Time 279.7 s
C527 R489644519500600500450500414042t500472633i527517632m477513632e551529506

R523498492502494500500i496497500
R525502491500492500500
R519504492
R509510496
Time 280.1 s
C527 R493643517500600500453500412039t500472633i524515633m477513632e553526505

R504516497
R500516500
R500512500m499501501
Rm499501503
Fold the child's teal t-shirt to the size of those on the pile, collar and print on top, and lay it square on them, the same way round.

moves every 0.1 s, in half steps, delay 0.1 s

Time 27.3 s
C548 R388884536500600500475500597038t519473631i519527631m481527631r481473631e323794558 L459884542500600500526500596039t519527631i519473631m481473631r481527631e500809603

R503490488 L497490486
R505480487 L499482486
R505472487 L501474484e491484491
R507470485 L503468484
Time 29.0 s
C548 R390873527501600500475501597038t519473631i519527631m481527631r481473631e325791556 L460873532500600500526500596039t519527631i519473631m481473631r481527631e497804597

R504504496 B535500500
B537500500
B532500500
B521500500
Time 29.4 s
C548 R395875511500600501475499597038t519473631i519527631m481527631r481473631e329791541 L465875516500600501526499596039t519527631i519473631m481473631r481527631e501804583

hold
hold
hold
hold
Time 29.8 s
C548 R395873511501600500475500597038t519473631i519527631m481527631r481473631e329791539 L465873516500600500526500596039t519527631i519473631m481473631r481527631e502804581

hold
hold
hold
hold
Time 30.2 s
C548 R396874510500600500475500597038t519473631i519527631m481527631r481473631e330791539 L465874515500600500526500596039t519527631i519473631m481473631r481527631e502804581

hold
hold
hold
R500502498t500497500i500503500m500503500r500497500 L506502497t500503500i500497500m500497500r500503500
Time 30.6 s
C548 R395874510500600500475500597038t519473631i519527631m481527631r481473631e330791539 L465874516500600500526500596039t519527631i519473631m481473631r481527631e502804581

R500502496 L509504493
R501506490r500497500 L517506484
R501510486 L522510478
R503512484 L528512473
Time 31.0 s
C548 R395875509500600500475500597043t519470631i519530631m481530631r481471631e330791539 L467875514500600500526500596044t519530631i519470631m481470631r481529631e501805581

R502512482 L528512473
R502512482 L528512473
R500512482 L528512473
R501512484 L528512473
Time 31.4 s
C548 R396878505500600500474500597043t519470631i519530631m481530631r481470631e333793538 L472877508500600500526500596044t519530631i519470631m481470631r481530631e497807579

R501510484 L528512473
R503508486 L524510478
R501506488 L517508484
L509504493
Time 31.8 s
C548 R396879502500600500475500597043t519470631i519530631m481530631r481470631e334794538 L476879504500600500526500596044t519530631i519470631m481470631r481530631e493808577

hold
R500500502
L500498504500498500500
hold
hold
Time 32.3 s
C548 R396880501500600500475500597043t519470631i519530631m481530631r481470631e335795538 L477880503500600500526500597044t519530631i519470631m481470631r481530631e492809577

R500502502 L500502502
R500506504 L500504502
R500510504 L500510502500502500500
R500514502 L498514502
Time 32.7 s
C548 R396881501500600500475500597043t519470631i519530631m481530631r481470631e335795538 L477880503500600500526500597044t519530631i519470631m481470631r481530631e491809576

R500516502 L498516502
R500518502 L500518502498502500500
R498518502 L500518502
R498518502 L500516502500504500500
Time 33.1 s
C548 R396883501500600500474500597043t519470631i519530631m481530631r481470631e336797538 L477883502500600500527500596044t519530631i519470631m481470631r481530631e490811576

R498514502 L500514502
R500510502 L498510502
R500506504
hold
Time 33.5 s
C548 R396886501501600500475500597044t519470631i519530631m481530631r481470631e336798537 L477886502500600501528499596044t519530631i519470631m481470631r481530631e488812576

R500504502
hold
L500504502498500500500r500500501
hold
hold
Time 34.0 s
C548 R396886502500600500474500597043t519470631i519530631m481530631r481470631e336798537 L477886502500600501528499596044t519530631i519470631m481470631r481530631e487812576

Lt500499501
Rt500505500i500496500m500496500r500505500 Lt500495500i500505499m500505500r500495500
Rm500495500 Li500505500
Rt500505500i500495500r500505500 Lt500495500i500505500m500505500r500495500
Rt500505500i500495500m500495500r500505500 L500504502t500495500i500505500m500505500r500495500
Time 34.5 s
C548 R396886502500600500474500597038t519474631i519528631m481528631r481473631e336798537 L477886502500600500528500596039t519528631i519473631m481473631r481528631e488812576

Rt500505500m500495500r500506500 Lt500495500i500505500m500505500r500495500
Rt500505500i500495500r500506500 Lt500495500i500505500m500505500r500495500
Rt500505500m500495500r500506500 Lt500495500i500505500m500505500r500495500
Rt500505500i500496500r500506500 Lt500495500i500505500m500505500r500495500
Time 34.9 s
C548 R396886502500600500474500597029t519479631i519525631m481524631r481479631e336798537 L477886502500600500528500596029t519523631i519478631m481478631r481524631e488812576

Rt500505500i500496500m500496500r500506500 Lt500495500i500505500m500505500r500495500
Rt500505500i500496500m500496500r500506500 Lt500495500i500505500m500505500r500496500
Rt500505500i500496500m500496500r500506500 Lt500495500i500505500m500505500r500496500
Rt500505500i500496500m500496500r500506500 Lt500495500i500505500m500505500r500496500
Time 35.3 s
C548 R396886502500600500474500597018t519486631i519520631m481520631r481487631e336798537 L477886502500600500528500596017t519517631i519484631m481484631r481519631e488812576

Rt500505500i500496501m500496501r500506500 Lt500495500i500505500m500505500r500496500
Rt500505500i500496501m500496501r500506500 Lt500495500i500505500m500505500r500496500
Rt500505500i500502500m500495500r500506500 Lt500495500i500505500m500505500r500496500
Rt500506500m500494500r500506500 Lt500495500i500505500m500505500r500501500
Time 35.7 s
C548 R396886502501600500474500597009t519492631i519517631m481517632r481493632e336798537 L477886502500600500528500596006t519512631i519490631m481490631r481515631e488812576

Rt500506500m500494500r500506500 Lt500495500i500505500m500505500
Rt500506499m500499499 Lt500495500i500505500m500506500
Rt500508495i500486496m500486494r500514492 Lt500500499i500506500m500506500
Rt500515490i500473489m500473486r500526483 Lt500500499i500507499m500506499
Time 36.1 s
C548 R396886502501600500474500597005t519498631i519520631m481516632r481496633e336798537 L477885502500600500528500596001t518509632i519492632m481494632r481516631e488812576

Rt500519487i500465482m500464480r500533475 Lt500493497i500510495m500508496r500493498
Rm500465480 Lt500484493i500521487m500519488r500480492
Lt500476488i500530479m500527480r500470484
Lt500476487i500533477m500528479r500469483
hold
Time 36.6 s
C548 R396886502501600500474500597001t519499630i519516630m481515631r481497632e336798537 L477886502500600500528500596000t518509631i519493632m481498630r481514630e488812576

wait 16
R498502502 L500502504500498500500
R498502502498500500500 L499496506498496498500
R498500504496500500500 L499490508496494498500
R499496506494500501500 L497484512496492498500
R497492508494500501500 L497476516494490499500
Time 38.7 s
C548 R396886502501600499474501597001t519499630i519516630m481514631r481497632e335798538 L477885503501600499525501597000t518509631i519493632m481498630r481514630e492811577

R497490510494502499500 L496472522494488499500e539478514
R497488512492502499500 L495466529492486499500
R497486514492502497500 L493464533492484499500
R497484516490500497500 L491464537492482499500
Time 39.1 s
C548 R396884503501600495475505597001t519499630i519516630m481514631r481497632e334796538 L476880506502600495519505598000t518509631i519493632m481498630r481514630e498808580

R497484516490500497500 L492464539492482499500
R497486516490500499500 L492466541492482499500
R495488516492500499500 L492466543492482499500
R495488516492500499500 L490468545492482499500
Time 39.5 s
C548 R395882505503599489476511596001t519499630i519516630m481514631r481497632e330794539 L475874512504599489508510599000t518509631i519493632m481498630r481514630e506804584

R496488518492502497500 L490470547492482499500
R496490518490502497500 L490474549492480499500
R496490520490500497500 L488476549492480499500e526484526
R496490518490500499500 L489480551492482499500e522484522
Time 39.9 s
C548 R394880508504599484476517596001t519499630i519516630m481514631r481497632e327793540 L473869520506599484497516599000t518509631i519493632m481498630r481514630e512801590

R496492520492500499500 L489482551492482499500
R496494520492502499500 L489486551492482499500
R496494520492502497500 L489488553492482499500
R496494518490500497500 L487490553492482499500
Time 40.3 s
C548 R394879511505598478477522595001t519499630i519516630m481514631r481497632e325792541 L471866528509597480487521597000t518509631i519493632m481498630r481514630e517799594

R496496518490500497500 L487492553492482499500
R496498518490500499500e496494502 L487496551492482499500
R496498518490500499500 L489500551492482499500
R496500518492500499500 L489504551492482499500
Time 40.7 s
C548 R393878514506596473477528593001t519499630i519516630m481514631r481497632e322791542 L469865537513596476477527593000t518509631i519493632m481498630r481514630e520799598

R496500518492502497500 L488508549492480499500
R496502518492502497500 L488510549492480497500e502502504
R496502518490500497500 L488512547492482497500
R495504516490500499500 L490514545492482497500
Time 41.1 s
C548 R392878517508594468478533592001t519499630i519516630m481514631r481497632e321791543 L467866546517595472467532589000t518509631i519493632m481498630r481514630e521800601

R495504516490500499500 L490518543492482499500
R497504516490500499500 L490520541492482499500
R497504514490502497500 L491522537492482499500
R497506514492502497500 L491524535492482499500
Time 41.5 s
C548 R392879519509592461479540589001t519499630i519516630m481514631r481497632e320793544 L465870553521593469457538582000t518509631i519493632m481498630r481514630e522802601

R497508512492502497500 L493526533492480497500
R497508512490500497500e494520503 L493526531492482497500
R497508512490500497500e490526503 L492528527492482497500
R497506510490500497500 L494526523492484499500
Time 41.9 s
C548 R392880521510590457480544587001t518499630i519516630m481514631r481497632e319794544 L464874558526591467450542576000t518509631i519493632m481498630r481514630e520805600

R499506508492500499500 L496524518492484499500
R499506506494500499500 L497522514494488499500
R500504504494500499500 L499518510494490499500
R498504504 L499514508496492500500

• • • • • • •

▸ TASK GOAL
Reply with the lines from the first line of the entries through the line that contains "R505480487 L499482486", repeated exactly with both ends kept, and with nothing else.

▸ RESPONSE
Time 279.7 s
C527 R489644519500600500450500414042t500472633i527517632m477513632e551529506

R523498492502494500500i496497500
R525502491500492500500
R519504492
R509510496
Time 280.1 s
C527 R493643517500600500453500412039t500472633i524515633m477513632e553526505

R504516497
R500516500
R500512500m499501501
Rm499501503
Fold the child's teal t-shirt to the size of those on the pile, collar and print on top, and lay it square on them, the same way round.

moves every 0.1 s, in half steps, delay 0.1 s

Time 27.3 s
C548 R388884536500600500475500597038t519473631i519527631m481527631r481473631e323794558 L459884542500600500526500596039t519527631i519473631m481473631r481527631e500809603

R503490488 L497490486
R505480487 L499482486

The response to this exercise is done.